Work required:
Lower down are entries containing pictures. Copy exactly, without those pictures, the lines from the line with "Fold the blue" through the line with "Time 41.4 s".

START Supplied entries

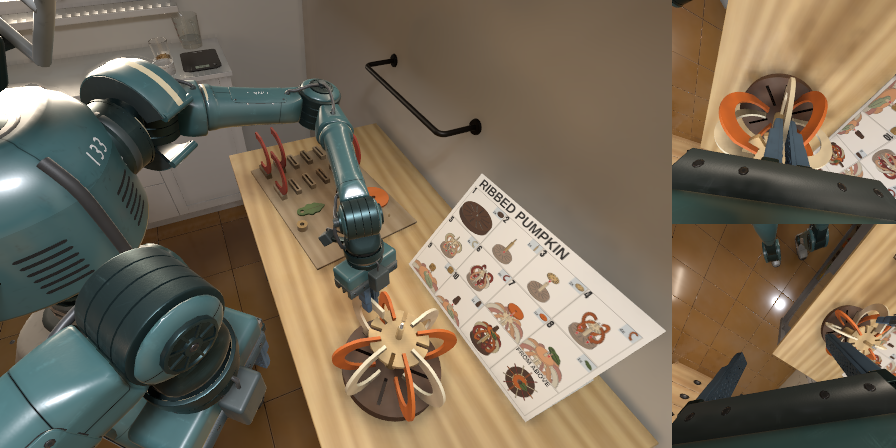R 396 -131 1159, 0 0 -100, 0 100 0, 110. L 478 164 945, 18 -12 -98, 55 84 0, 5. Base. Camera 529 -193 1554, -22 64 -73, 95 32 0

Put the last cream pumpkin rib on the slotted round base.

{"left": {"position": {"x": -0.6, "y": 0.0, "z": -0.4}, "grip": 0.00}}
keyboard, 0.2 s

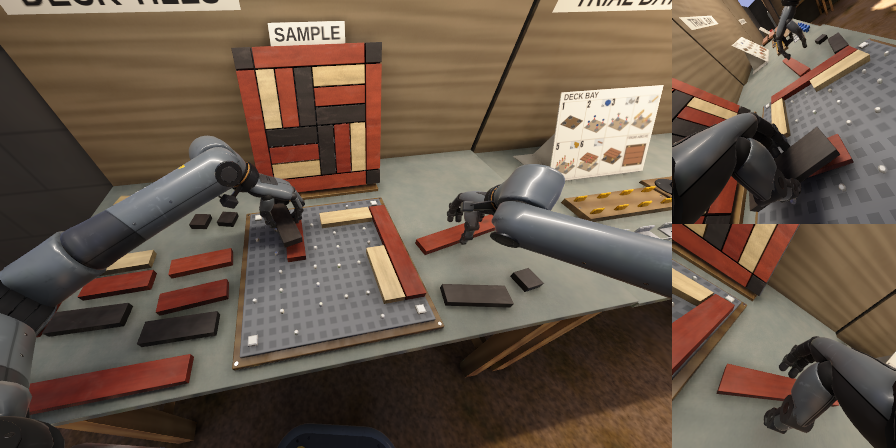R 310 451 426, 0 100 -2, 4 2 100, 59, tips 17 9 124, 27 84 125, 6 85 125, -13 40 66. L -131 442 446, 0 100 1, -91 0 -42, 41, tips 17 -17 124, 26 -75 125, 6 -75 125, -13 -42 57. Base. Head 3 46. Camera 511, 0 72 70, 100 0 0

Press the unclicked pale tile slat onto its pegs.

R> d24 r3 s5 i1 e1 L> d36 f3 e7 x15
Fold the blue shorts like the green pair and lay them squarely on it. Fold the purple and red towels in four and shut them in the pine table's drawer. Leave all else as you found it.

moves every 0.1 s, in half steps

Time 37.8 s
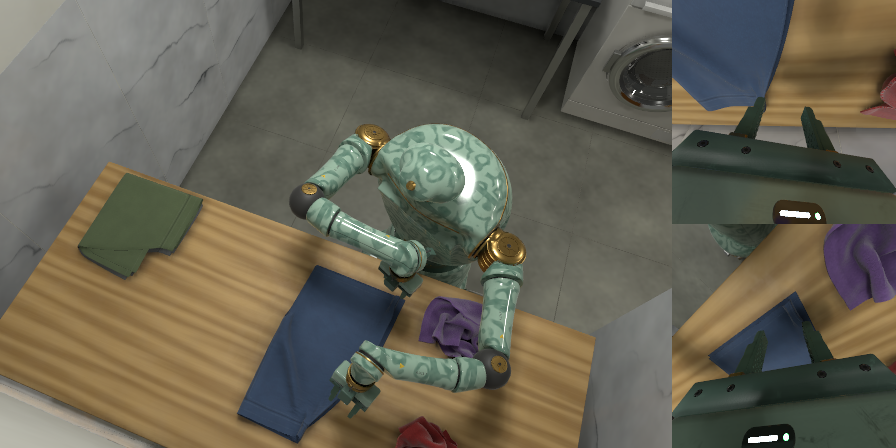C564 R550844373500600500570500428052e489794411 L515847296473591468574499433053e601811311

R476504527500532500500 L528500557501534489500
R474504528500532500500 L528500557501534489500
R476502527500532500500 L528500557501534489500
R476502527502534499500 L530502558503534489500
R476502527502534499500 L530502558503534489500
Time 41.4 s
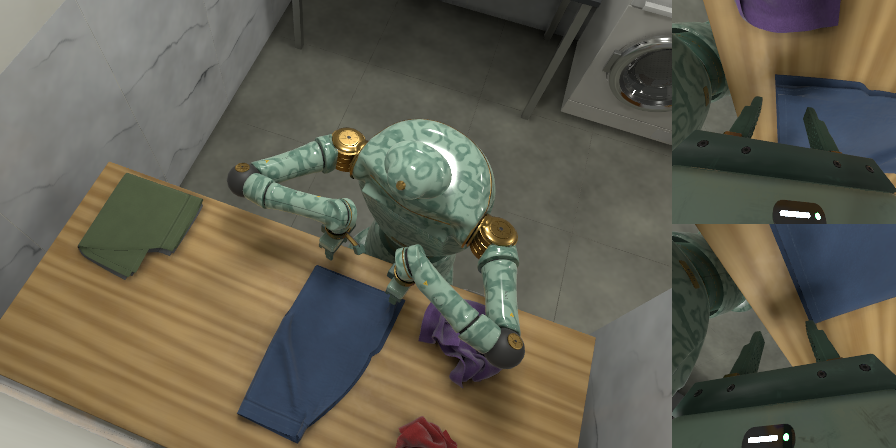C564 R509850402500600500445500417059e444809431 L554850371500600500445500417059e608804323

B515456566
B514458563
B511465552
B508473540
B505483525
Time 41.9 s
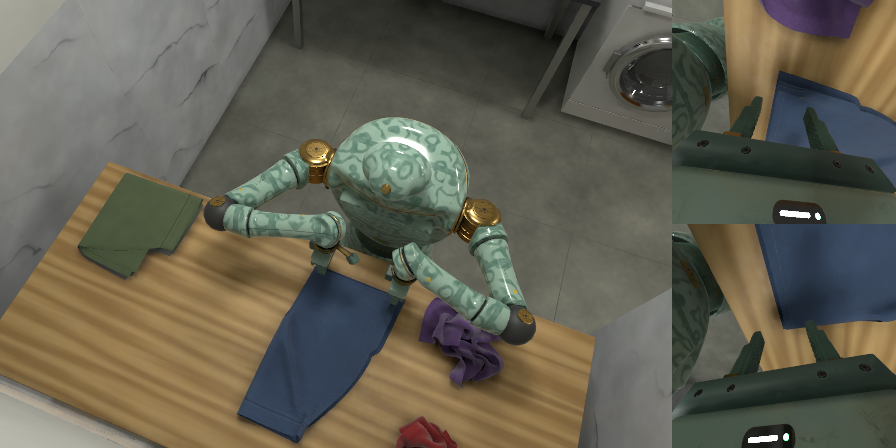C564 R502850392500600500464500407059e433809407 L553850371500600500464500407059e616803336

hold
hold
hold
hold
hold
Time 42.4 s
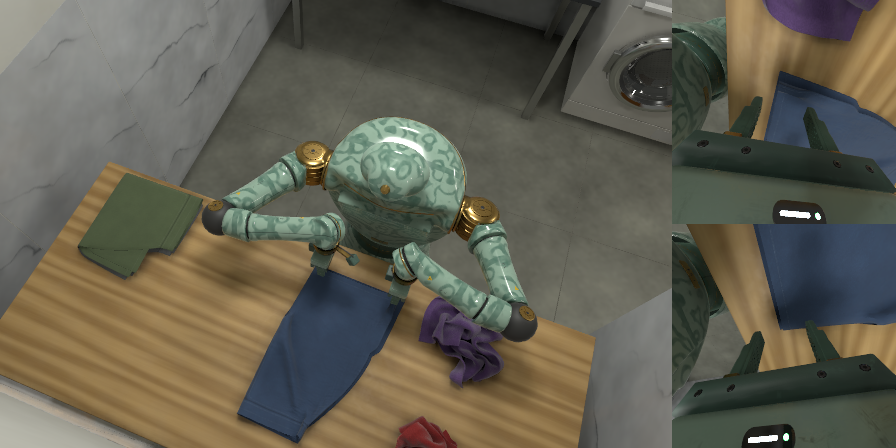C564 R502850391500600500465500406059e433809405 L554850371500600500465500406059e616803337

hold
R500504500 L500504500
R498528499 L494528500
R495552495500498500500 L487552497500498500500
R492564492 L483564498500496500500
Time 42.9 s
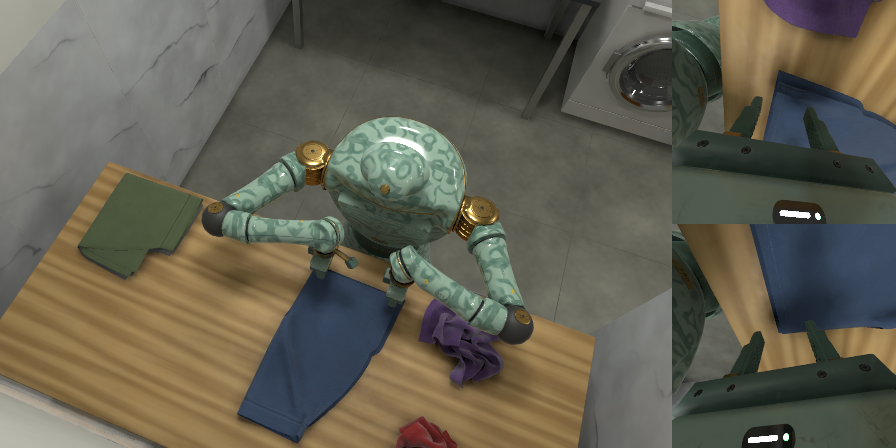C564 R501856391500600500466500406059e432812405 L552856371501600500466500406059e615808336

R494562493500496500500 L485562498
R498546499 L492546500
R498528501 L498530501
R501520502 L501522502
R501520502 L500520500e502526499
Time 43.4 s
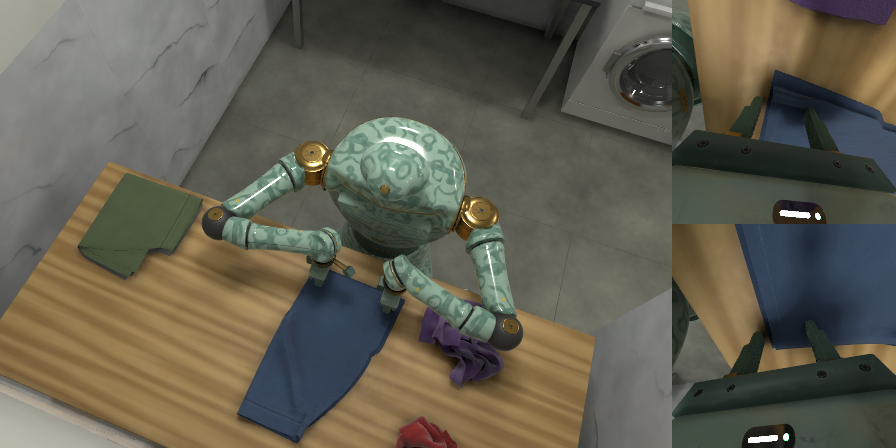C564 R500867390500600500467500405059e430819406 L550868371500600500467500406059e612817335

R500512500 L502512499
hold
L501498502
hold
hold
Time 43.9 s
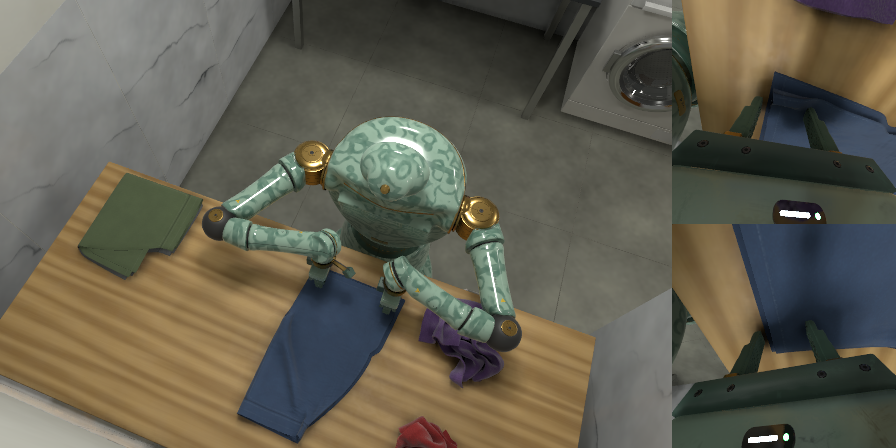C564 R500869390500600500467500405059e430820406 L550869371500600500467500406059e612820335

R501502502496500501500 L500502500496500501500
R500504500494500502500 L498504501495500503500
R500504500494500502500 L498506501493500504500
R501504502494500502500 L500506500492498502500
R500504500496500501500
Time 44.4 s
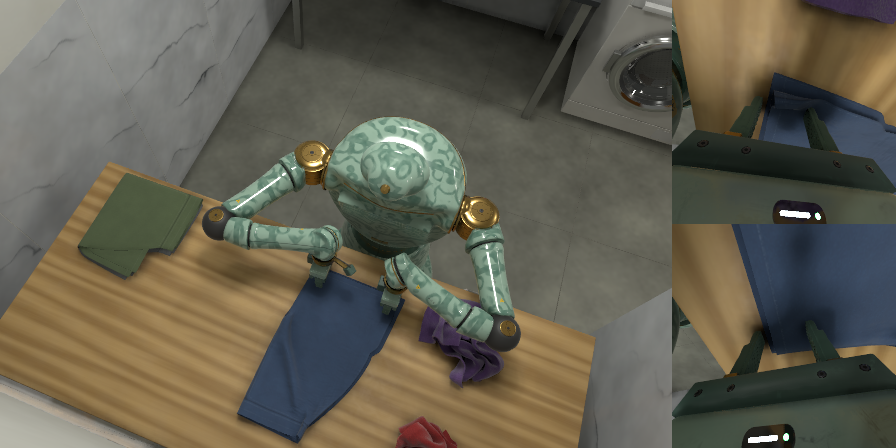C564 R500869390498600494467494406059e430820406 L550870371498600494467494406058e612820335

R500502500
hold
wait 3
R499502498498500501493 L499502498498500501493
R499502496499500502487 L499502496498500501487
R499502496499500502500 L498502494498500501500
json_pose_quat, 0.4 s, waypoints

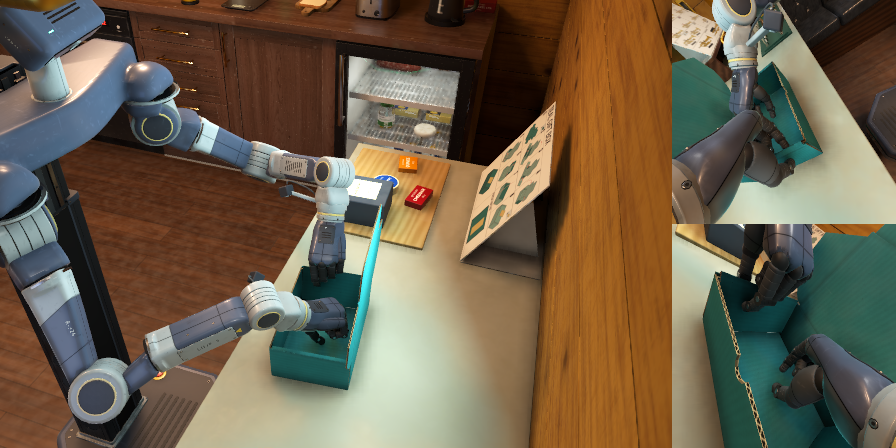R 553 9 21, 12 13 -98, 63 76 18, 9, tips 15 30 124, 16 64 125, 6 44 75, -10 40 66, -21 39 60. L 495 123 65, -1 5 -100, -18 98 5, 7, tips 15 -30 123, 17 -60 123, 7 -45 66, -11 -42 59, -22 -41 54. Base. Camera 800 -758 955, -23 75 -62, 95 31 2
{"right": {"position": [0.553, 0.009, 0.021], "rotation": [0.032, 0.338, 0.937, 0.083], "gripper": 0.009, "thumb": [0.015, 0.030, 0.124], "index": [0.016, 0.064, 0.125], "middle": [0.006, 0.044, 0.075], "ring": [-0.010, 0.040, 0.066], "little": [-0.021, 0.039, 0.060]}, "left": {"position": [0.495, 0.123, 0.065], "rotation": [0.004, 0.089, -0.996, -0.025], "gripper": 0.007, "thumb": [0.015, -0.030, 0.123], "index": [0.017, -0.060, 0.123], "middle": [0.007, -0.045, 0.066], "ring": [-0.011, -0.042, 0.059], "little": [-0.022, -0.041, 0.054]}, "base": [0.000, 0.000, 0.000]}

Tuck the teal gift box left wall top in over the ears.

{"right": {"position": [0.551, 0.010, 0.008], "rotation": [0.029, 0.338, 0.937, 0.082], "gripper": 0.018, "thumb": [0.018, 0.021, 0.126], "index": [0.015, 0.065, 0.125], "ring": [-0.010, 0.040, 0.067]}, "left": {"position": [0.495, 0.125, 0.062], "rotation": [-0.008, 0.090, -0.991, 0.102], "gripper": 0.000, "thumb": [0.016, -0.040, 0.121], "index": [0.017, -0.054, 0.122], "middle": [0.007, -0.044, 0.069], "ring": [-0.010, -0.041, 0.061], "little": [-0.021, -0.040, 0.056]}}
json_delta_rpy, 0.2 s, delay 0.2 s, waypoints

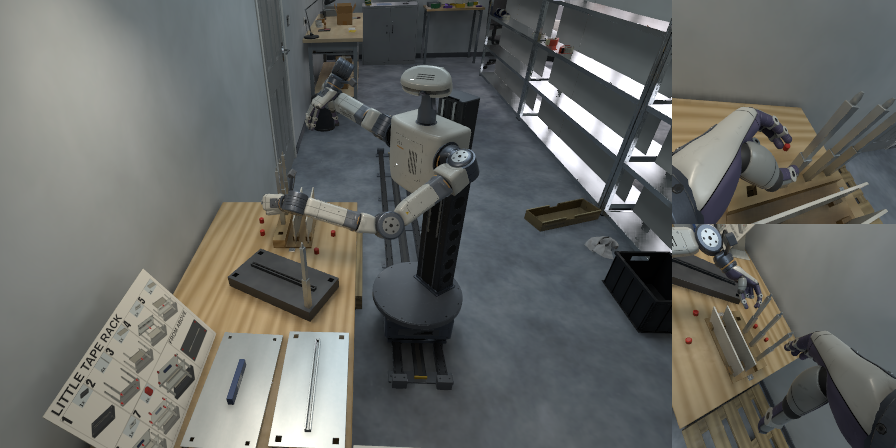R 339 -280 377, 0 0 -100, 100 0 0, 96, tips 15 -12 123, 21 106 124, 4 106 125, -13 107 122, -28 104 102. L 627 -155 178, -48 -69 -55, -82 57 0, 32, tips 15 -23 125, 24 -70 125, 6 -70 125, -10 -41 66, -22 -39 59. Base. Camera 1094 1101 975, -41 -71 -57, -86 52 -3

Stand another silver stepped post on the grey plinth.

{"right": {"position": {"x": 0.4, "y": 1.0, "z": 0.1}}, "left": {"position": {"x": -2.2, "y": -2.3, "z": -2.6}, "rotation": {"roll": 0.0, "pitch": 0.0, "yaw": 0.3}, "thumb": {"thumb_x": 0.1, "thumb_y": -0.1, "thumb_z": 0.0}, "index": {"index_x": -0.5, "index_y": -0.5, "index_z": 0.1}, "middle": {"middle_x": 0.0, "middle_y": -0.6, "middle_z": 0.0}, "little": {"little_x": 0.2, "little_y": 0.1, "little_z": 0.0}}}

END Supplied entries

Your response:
Fold the blue shorts like the green pair and lay them squarely on it. Fold the purple and red towels in four and shut them in the pine table's drawer. Leave all else as you found it.

moves every 0.1 s, in half steps

Time 37.8 s
C564 R550844373500600500570500428052e489794411 L515847296473591468574499433053e601811311

R476504527500532500500 L528500557501534489500
R474504528500532500500 L528500557501534489500
R476502527500532500500 L528500557501534489500
R476502527502534499500 L530502558503534489500
R476502527502534499500 L530502558503534489500
Time 41.4 s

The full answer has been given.